As the world embraces the 42nd World Food Day, China, the world’s most populous country, is making every effort to ensure grain supply amid growing uncertainties in global food security.
Food security is among the country’s most fundamental interests, said Chinese President Xi Jinping. To ensure food security, he has on different occasions stressed farmland protection and improvement, development of seed industry, collection and protection of germplasm resources, as well as supporting farmers and agriculture in all ways possible.
PROTECTING, IMPROVING QUALITY OF FARMLAND
China needs to feed nearly one-fifth of the global population with only 9 percent of the world’s arable land. To the president, protecting and improving the quality of farmland means a lot, in order to fill Chinese people’s rice bowls, mainly with Chinese grain.
Xi has said that farmland is the lifeline of grain production and the foundation of the sustainable development of the Chinese nation, and urged the implementation of the strictest possible system for farmland protection.
To ensure the country’s farmland area remains above the red line of 1.8 billion mu (about 120 million hectares), China has basically formed a legal system for farmland protection, including related provisions in its civil code and criminal law.
At the annual central rural work conference in 2020, Xi stressed the importance of developing high-standard farmland to secure high and stable yields despite droughts and floods.
Through a decade-long endeavor, the country’s high-quality farmland will have reached 1 billion mu by the end of 2022, with a stable grain production capacity of over 500 billion kilograms.
INCREASING GRAIN PRODUCTION WITH TECHNOLOGY
To ensure food security from the source, Xi has made special emphasis on the seed industry. During an April visit to a seed laboratory in Sanya, Hainan Province, he said seed resources must be “firmly held in our own hands” to ensure food security.

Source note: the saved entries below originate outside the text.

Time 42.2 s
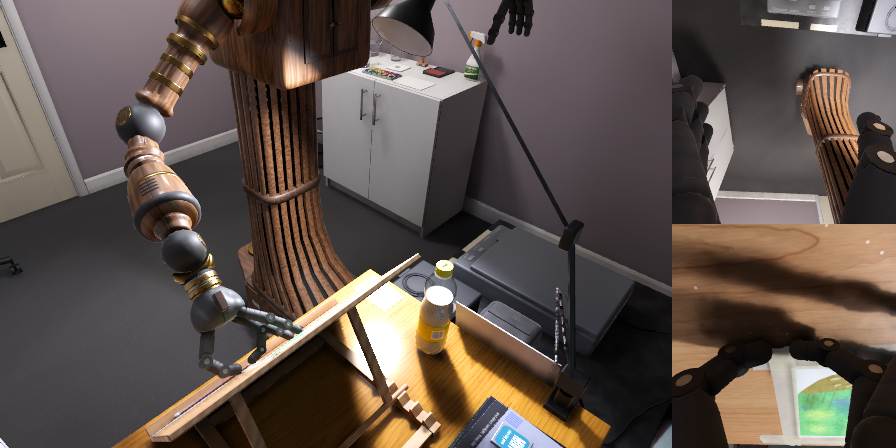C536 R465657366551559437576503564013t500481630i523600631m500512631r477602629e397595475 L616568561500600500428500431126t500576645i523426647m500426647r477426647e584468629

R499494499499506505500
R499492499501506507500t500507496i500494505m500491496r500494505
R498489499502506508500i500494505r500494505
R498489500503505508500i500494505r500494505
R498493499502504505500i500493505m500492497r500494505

He stressed efforts to achieve self-reliance in seed technology and ensure that China’s seed resources are self-supporting and under better control.
Under his leadership, the country has made progress in collecting and protecting germplasm resources and building seed banks, while making breakthroughs in seed breeding and selection as well as in the research and development of cutting-edge breeding technology.
So far, the number of national seed breeding and production bases in China has increased to 216, official data showed. These hubs breed or produce seeds for grain, cotton, oil and sugar, among others.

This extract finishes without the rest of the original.